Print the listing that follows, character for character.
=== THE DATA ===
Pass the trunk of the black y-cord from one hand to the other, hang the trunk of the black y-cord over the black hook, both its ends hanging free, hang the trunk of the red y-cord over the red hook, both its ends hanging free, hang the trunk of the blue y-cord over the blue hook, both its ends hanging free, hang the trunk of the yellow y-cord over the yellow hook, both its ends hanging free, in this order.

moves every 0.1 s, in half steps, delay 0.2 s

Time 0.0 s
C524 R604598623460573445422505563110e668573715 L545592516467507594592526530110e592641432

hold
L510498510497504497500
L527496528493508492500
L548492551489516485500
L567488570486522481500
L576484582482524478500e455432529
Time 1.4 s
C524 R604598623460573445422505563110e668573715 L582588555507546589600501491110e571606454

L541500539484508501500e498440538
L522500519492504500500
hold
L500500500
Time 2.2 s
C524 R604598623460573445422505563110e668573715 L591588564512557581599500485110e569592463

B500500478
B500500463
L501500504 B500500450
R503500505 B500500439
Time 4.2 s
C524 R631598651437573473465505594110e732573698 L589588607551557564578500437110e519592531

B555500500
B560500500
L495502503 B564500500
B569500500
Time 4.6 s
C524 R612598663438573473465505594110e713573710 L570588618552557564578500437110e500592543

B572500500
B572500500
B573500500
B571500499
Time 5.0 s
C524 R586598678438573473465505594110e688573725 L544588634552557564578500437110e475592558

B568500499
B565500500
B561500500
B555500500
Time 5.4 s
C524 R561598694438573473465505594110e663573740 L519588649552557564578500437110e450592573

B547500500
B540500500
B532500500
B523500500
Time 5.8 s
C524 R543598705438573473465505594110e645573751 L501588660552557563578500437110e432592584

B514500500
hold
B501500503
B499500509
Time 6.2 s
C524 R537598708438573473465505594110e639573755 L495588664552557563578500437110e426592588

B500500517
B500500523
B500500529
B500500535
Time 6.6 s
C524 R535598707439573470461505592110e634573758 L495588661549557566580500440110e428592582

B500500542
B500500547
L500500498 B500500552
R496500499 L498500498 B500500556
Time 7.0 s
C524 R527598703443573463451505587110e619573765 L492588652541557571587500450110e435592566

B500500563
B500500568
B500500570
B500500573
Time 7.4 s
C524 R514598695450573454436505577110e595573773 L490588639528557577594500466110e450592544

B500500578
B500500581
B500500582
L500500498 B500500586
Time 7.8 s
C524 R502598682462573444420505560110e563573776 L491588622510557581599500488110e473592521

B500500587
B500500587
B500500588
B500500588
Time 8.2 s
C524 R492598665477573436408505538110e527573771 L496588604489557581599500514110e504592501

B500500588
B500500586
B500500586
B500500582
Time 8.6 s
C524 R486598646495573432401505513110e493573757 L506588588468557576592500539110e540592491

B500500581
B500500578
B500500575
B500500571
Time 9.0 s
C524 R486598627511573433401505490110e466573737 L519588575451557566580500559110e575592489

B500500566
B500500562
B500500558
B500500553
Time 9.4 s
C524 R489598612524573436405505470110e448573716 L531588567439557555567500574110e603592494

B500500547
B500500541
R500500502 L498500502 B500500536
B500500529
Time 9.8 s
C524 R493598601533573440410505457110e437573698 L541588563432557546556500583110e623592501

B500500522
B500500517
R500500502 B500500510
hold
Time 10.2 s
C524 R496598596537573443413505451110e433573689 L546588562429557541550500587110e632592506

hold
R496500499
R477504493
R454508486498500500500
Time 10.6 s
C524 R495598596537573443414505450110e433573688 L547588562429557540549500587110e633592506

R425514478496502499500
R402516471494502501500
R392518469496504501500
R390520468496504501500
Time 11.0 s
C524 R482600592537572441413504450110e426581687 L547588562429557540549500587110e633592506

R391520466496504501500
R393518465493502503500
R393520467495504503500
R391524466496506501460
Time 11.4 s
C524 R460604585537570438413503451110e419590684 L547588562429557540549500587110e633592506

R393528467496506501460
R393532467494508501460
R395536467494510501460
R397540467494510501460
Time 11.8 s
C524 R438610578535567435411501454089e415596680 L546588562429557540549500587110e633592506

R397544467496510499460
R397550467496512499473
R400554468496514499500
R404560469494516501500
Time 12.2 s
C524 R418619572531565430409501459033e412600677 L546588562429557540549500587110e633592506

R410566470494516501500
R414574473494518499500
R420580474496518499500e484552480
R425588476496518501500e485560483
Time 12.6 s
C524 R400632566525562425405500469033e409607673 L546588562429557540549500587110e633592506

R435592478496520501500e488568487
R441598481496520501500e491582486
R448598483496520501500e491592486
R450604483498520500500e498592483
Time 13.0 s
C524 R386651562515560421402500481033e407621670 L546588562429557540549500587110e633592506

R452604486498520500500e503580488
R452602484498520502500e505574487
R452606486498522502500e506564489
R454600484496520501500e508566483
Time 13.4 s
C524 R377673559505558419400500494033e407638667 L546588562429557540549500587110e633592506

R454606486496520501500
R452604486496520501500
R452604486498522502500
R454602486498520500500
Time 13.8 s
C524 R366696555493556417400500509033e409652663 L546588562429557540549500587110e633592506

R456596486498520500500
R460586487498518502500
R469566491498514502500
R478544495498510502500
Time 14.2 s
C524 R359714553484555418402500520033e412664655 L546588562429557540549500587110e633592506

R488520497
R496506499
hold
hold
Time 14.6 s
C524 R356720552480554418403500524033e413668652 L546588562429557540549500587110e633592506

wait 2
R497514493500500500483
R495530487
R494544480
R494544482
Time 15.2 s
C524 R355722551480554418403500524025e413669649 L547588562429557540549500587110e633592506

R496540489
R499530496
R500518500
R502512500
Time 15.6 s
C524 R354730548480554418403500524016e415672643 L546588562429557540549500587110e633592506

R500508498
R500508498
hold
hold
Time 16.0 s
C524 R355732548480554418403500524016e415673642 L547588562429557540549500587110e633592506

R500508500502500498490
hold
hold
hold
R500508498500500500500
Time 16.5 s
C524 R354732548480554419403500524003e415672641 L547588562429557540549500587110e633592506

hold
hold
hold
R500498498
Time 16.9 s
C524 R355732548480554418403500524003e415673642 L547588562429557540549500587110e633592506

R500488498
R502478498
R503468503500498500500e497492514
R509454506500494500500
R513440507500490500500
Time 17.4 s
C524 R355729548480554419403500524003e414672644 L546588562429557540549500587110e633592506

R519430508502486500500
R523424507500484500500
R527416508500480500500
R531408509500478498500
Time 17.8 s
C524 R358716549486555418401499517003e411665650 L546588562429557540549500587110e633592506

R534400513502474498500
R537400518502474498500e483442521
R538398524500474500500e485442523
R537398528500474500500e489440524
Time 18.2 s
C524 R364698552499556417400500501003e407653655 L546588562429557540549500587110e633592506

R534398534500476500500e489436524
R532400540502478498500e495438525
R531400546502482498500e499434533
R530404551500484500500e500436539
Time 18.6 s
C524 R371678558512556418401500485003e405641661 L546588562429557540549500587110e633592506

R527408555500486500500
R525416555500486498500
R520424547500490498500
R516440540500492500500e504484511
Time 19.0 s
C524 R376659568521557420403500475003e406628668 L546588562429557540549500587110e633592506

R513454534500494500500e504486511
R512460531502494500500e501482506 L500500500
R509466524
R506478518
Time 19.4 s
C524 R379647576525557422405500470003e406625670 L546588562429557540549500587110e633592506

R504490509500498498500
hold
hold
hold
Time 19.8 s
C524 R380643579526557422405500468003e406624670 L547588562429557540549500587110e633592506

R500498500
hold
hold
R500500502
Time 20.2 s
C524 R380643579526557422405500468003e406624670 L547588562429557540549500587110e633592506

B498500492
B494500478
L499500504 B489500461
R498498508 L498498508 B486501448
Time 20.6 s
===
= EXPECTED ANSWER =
Pass the trunk of the black y-cord from one hand to the other, hang the trunk of the black y-cord over the black hook, both its ends hanging free, hang the trunk of the red y-cord over the red hook, both its ends hanging free, hang the trunk of the blue y-cord over the blue hook, both its ends hanging free, hang the trunk of the yellow y-cord over the yellow hook, both its ends hanging free, in this order.

moves every 0.1 s, in half steps, delay 0.2 s

Time 0.0 s
C524 R604598623460573445422505563110e668573715 L545592516467507594592526530110e592641432

hold
L510498510497504497500
L527496528493508492500
L548492551489516485500
L567488570486522481500
L576484582482524478500e455432529
Time 1.4 s
C524 R604598623460573445422505563110e668573715 L582588555507546589600501491110e571606454

L541500539484508501500e498440538
L522500519492504500500
hold
L500500500
Time 2.2 s
C524 R604598623460573445422505563110e668573715 L591588564512557581599500485110e569592463

B500500478
B500500463
L501500504 B500500450
R503500505 B500500439
Time 4.2 s
C524 R631598651437573473465505594110e732573698 L589588607551557564578500437110e519592531

B555500500
B560500500
L495502503 B564500500
B569500500
Time 4.6 s
C524 R612598663438573473465505594110e713573710 L570588618552557564578500437110e500592543

B572500500
B572500500
B573500500
B571500499
Time 5.0 s
C524 R586598678438573473465505594110e688573725 L544588634552557564578500437110e475592558

B568500499
B565500500
B561500500
B555500500
Time 5.4 s
C524 R561598694438573473465505594110e663573740 L519588649552557564578500437110e450592573

B547500500
B540500500
B532500500
B523500500
Time 5.8 s
C524 R543598705438573473465505594110e645573751 L501588660552557563578500437110e432592584

B514500500
hold
B501500503
B499500509
Time 6.2 s
C524 R537598708438573473465505594110e639573755 L495588664552557563578500437110e426592588

B500500517
B500500523
B500500529
B500500535
Time 6.6 s
C524 R535598707439573470461505592110e634573758 L495588661549557566580500440110e428592582

B500500542
B500500547
L500500498 B500500552
R496500499 L498500498 B500500556
Time 7.0 s
C524 R527598703443573463451505587110e619573765 L492588652541557571587500450110e435592566

B500500563
B500500568
B500500570
B500500573
Time 7.4 s
C524 R514598695450573454436505577110e595573773 L490588639528557577594500466110e450592544

B500500578
B500500581
B500500582
L500500498 B500500586
Time 7.8 s
C524 R502598682462573444420505560110e563573776 L491588622510557581599500488110e473592521

B500500587
B500500587
B500500588
B500500588
Time 8.2 s
C524 R492598665477573436408505538110e527573771 L496588604489557581599500514110e504592501

B500500588
B500500586
B500500586
B500500582
Time 8.6 s
C524 R486598646495573432401505513110e493573757 L506588588468557576592500539110e540592491

B500500581
B500500578
B500500575
B500500571
Time 9.0 s
C524 R486598627511573433401505490110e466573737 L519588575451557566580500559110e575592489

B500500566
B500500562
B500500558
B500500553
Time 9.4 s
C524 R489598612524573436405505470110e448573716 L531588567439557555567500574110e603592494

B500500547
B500500541
R500500502 L498500502 B500500536
B500500529
Time 9.8 s
C524 R493598601533573440410505457110e437573698 L541588563432557546556500583110e623592501

B500500522
B500500517
R500500502 B500500510
hold
Time 10.2 s
C524 R496598596537573443413505451110e433573689 L546588562429557541550500587110e632592506

hold
R496500499
R477504493
R454508486498500500500
Time 10.6 s
C524 R495598596537573443414505450110e433573688 L547588562429557540549500587110e633592506

R425514478496502499500
R402516471494502501500
R392518469496504501500
R390520468496504501500
Time 11.0 s
C524 R482600592537572441413504450110e426581687 L547588562429557540549500587110e633592506

R391520466496504501500
R393518465493502503500
R393520467495504503500
R391524466496506501460
Time 11.4 s
C524 R460604585537570438413503451110e419590684 L547588562429557540549500587110e633592506

R393528467496506501460
R393532467494508501460
R395536467494510501460
R397540467494510501460
Time 11.8 s
C524 R438610578535567435411501454089e415596680 L546588562429557540549500587110e633592506

R397544467496510499460
R397550467496512499473
R400554468496514499500
R404560469494516501500
Time 12.2 s
C524 R418619572531565430409501459033e412600677 L546588562429557540549500587110e633592506

R410566470494516501500
R414574473494518499500
R420580474496518499500e484552480
R425588476496518501500e485560483
Time 12.6 s
C524 R400632566525562425405500469033e409607673 L546588562429557540549500587110e633592506

R435592478496520501500e488568487
R441598481496520501500e491582486
R448598483496520501500e491592486
R450604483498520500500e498592483
Time 13.0 s
C524 R386651562515560421402500481033e407621670 L546588562429557540549500587110e633592506

R452604486498520500500e503580488
R452602484498520502500e505574487
R452606486498522502500e506564489
R454600484496520501500e508566483
Time 13.4 s
C524 R377673559505558419400500494033e407638667 L546588562429557540549500587110e633592506

R454606486496520501500
R452604486496520501500
R452604486498522502500
R454602486498520500500
Time 13.8 s
C524 R366696555493556417400500509033e409652663 L546588562429557540549500587110e633592506

R456596486498520500500
R460586487498518502500
R469566491498514502500
R478544495498510502500
Time 14.2 s
C524 R359714553484555418402500520033e412664655 L546588562429557540549500587110e633592506

R488520497
R496506499
hold
hold
Time 14.6 s
C524 R356720552480554418403500524033e413668652 L546588562429557540549500587110e633592506

wait 2
R497514493500500500483
R495530487
R494544480
R494544482
Time 15.2 s
C524 R355722551480554418403500524025e413669649 L547588562429557540549500587110e633592506

R496540489
R499530496
R500518500
R502512500
Time 15.6 s
C524 R354730548480554418403500524016e415672643 L546588562429557540549500587110e633592506

R500508498
R500508498
hold
hold
Time 16.0 s
C524 R355732548480554418403500524016e415673642 L547588562429557540549500587110e633592506

R500508500502500498490
hold
hold
hold
R500508498500500500500
Time 16.5 s
C524 R354732548480554419403500524003e415672641 L547588562429557540549500587110e633592506

hold
hold
hold
R500498498
Time 16.9 s
C524 R355732548480554418403500524003e415673642 L547588562429557540549500587110e633592506

R500488498
R502478498
R503468503500498500500e497492514
R509454506500494500500
R513440507500490500500
Time 17.4 s
C524 R355729548480554419403500524003e414672644 L546588562429557540549500587110e633592506

R519430508502486500500
R523424507500484500500
R527416508500480500500
R531408509500478498500
Time 17.8 s
C524 R358716549486555418401499517003e411665650 L546588562429557540549500587110e633592506

R534400513502474498500
R537400518502474498500e483442521
R538398524500474500500e485442523
R537398528500474500500e489440524
Time 18.2 s
C524 R364698552499556417400500501003e407653655 L546588562429557540549500587110e633592506

R534398534500476500500e489436524
R532400540502478498500e495438525
R531400546502482498500e499434533
R530404551500484500500e500436539
Time 18.6 s
C524 R371678558512556418401500485003e405641661 L546588562429557540549500587110e633592506

R527408555500486500500
R525416555500486498500
R520424547500490498500
R516440540500492500500e504484511
Time 19.0 s
C524 R376659568521557420403500475003e406628668 L546588562429557540549500587110e633592506

R513454534500494500500e504486511
R512460531502494500500e501482506 L500500500
R509466524
R506478518
Time 19.4 s
C524 R379647576525557422405500470003e406625670 L546588562429557540549500587110e633592506

R504490509500498498500
hold
hold
hold
Time 19.8 s
C524 R380643579526557422405500468003e406624670 L547588562429557540549500587110e633592506

R500498500
hold
hold
R500500502
Time 20.2 s
C524 R380643579526557422405500468003e406624670 L547588562429557540549500587110e633592506

B498500492
B494500478
L499500504 B489500461
R498498508 L498498508 B486501448
Time 20.6 s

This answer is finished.